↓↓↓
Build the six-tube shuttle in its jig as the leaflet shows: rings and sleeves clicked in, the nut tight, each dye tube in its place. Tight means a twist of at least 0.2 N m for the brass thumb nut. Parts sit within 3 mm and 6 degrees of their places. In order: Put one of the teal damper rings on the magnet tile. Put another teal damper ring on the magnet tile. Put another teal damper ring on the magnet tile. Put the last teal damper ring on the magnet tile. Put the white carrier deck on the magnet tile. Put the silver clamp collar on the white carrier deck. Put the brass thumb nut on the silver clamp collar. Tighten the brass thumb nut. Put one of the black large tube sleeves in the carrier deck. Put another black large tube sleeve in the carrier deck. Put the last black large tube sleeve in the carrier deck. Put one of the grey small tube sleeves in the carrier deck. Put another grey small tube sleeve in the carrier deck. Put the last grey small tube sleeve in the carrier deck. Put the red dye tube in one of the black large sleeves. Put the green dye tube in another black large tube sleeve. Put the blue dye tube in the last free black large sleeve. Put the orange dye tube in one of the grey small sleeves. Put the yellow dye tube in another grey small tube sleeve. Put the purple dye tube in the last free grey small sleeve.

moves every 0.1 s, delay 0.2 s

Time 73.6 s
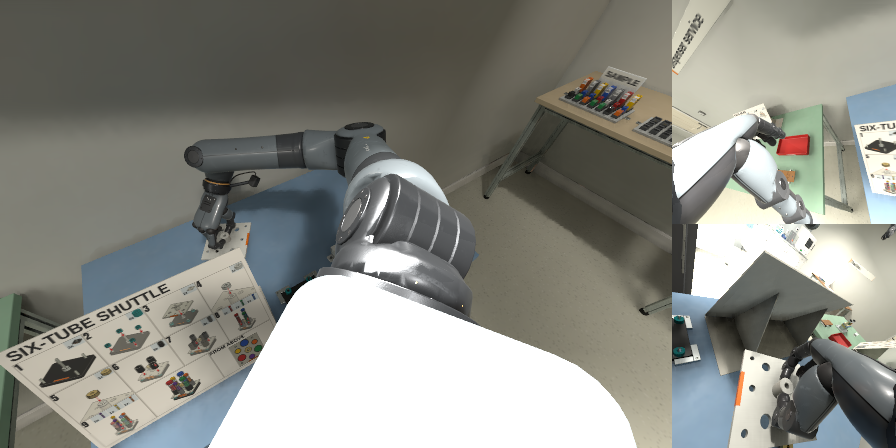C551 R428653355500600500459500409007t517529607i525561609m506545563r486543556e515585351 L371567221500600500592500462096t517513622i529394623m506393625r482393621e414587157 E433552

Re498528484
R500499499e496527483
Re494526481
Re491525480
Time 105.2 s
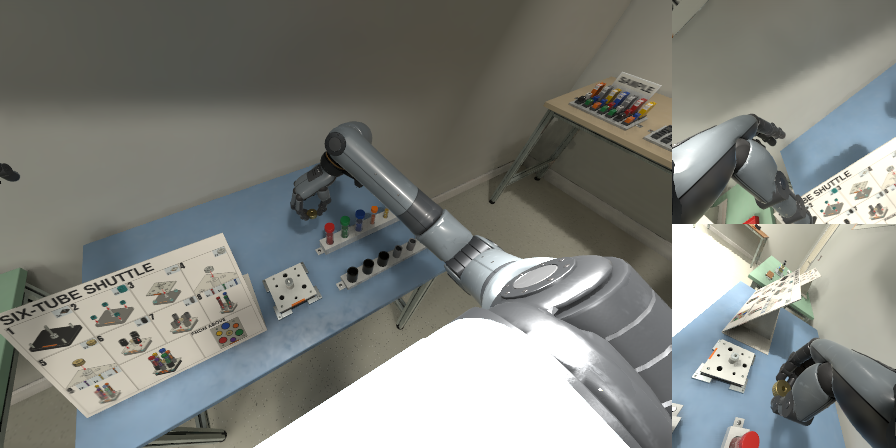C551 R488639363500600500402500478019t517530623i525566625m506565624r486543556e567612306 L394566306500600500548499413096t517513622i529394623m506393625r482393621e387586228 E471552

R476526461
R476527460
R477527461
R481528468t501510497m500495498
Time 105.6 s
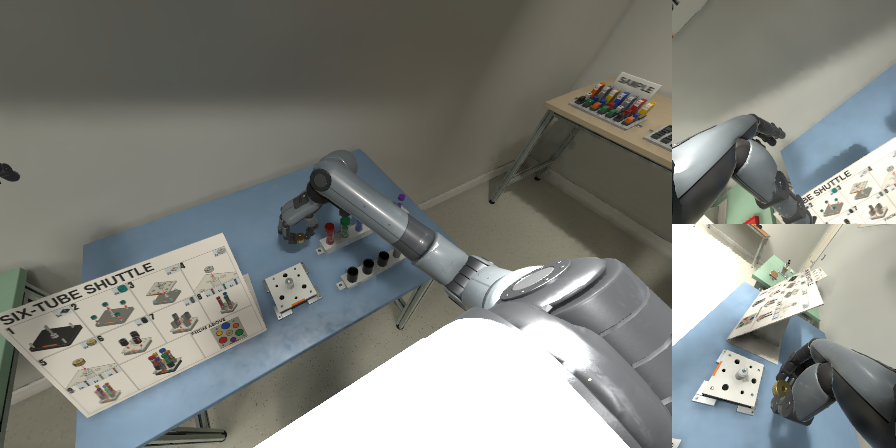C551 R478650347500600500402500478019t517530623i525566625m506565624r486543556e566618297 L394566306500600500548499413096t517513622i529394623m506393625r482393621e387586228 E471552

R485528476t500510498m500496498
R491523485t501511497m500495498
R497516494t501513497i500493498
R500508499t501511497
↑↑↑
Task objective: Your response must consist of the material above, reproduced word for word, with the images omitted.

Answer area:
Build the six-tube shuttle in its jig as the leaflet shows: rings and sleeves clicked in, the nut tight, each dye tube in its place. Tight means a twist of at least 0.2 N m for the brass thumb nut. Parts sit within 3 mm and 6 degrees of their places. In order: Put one of the teal damper rings on the magnet tile. Put another teal damper ring on the magnet tile. Put another teal damper ring on the magnet tile. Put the last teal damper ring on the magnet tile. Put the white carrier deck on the magnet tile. Put the silver clamp collar on the white carrier deck. Put the brass thumb nut on the silver clamp collar. Tighten the brass thumb nut. Put one of the black large tube sleeves in the carrier deck. Put another black large tube sleeve in the carrier deck. Put the last black large tube sleeve in the carrier deck. Put one of the grey small tube sleeves in the carrier deck. Put another grey small tube sleeve in the carrier deck. Put the last grey small tube sleeve in the carrier deck. Put the red dye tube in one of the black large sleeves. Put the green dye tube in another black large tube sleeve. Put the blue dye tube in the last free black large sleeve. Put the orange dye tube in one of the grey small sleeves. Put the yellow dye tube in another grey small tube sleeve. Put the purple dye tube in the last free grey small sleeve.

moves every 0.1 s, delay 0.2 s

Time 73.6 s
C551 R428653355500600500459500409007t517529607i525561609m506545563r486543556e515585351 L371567221500600500592500462096t517513622i529394623m506393625r482393621e414587157 E433552

Re498528484
R500499499e496527483
Re494526481
Re491525480
Time 105.2 s
C551 R488639363500600500402500478019t517530623i525566625m506565624r486543556e567612306 L394566306500600500548499413096t517513622i529394623m506393625r482393621e387586228 E471552

R476526461
R476527460
R477527461
R481528468t501510497m500495498
Time 105.6 s
C551 R478650347500600500402500478019t517530623i525566625m506565624r486543556e566618297 L394566306500600500548499413096t517513622i529394623m506393625r482393621e387586228 E471552

R485528476t500510498m500496498
R491523485t501511497m500495498
R497516494t501513497i500493498
R500508499t501511497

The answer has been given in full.